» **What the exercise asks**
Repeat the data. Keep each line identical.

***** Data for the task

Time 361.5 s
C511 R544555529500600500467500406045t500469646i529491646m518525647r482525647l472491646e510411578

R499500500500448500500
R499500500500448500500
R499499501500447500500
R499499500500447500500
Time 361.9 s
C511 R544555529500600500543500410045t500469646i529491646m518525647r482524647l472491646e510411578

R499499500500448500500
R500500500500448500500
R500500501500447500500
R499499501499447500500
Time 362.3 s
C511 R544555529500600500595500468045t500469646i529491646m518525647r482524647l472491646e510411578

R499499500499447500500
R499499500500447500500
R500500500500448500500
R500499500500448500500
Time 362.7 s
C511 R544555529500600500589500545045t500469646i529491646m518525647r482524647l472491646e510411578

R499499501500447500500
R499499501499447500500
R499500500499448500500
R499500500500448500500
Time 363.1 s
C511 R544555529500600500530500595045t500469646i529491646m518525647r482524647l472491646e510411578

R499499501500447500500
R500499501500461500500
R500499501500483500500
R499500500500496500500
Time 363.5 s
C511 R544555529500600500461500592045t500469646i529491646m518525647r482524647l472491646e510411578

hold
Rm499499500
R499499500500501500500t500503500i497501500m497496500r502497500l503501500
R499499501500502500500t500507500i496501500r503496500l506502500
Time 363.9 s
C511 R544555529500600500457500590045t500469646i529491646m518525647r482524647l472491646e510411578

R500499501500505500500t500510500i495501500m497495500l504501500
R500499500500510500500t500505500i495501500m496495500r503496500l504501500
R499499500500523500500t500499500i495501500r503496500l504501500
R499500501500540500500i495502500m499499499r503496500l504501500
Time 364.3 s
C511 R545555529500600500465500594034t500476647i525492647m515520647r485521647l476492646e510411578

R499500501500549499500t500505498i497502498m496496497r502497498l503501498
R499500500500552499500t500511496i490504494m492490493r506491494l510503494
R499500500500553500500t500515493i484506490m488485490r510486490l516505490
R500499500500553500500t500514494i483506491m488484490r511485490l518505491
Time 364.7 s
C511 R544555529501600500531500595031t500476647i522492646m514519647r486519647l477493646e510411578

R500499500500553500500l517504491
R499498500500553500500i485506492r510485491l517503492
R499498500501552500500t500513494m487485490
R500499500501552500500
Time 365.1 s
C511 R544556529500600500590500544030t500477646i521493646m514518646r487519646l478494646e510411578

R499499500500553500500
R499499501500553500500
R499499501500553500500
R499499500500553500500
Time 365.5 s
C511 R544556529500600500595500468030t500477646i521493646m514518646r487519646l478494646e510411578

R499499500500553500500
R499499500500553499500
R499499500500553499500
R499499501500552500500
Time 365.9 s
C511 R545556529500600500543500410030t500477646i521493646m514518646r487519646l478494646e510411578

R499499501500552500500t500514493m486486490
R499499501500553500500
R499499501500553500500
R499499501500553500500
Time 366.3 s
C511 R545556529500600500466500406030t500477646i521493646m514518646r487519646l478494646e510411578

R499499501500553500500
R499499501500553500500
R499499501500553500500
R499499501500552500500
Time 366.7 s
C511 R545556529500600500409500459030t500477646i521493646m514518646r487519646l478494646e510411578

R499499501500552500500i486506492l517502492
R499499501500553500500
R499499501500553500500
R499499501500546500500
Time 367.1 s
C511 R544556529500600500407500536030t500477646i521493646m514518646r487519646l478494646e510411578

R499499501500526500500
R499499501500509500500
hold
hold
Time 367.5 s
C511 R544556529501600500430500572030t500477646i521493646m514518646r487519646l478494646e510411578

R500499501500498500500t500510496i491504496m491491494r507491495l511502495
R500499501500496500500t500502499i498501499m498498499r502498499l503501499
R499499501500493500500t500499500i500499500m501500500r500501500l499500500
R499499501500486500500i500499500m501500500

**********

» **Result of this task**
Time 361.5 s
C511 R544555529500600500467500406045t500469646i529491646m518525647r482525647l472491646e510411578

R499500500500448500500
R499500500500448500500
R499499501500447500500
R499499500500447500500
Time 361.9 s
C511 R544555529500600500543500410045t500469646i529491646m518525647r482524647l472491646e510411578

R499499500500448500500
R500500500500448500500
R500500501500447500500
R499499501499447500500
Time 362.3 s
C511 R544555529500600500595500468045t500469646i529491646m518525647r482524647l472491646e510411578

R499499500499447500500
R499499500500447500500
R500500500500448500500
R500499500500448500500
Time 362.7 s
C511 R544555529500600500589500545045t500469646i529491646m518525647r482524647l472491646e510411578

R499499501500447500500
R499499501499447500500
R499500500499448500500
R499500500500448500500
Time 363.1 s
C511 R544555529500600500530500595045t500469646i529491646m518525647r482524647l472491646e510411578

R499499501500447500500
R500499501500461500500
R500499501500483500500
R499500500500496500500
Time 363.5 s
C511 R544555529500600500461500592045t500469646i529491646m518525647r482524647l472491646e510411578

hold
Rm499499500
R499499500500501500500t500503500i497501500m497496500r502497500l503501500
R499499501500502500500t500507500i496501500r503496500l506502500
Time 363.9 s
C511 R544555529500600500457500590045t500469646i529491646m518525647r482524647l472491646e510411578

R500499501500505500500t500510500i495501500m497495500l504501500
R500499500500510500500t500505500i495501500m496495500r503496500l504501500
R499499500500523500500t500499500i495501500r503496500l504501500
R499500501500540500500i495502500m499499499r503496500l504501500
Time 364.3 s
C511 R545555529500600500465500594034t500476647i525492647m515520647r485521647l476492646e510411578

R499500501500549499500t500505498i497502498m496496497r502497498l503501498
R499500500500552499500t500511496i490504494m492490493r506491494l510503494
R499500500500553500500t500515493i484506490m488485490r510486490l516505490
R500499500500553500500t500514494i483506491m488484490r511485490l518505491
Time 364.7 s
C511 R544555529501600500531500595031t500476647i522492646m514519647r486519647l477493646e510411578

R500499500500553500500l517504491
R499498500500553500500i485506492r510485491l517503492
R499498500501552500500t500513494m487485490
R500499500501552500500
Time 365.1 s
C511 R544556529500600500590500544030t500477646i521493646m514518646r487519646l478494646e510411578

R499499500500553500500
R499499501500553500500
R499499501500553500500
R499499500500553500500
Time 365.5 s
C511 R544556529500600500595500468030t500477646i521493646m514518646r487519646l478494646e510411578

R499499500500553500500
R499499500500553499500
R499499500500553499500
R499499501500552500500
Time 365.9 s
C511 R545556529500600500543500410030t500477646i521493646m514518646r487519646l478494646e510411578

R499499501500552500500t500514493m486486490
R499499501500553500500
R499499501500553500500
R499499501500553500500
Time 366.3 s
C511 R545556529500600500466500406030t500477646i521493646m514518646r487519646l478494646e510411578

R499499501500553500500
R499499501500553500500
R499499501500553500500
R499499501500552500500
Time 366.7 s
C511 R545556529500600500409500459030t500477646i521493646m514518646r487519646l478494646e510411578

R499499501500552500500i486506492l517502492
R499499501500553500500
R499499501500553500500
R499499501500546500500
Time 367.1 s
C511 R544556529500600500407500536030t500477646i521493646m514518646r487519646l478494646e510411578

R499499501500526500500
R499499501500509500500
hold
hold
Time 367.5 s
C511 R544556529501600500430500572030t500477646i521493646m514518646r487519646l478494646e510411578

R500499501500498500500t500510496i491504496m491491494r507491495l511502495
R500499501500496500500t500502499i498501499m498498499r502498499l503501499
R499499501500493500500t500499500i500499500m501500500r500501500l499500500
R499499501500486500500i500499500m501500500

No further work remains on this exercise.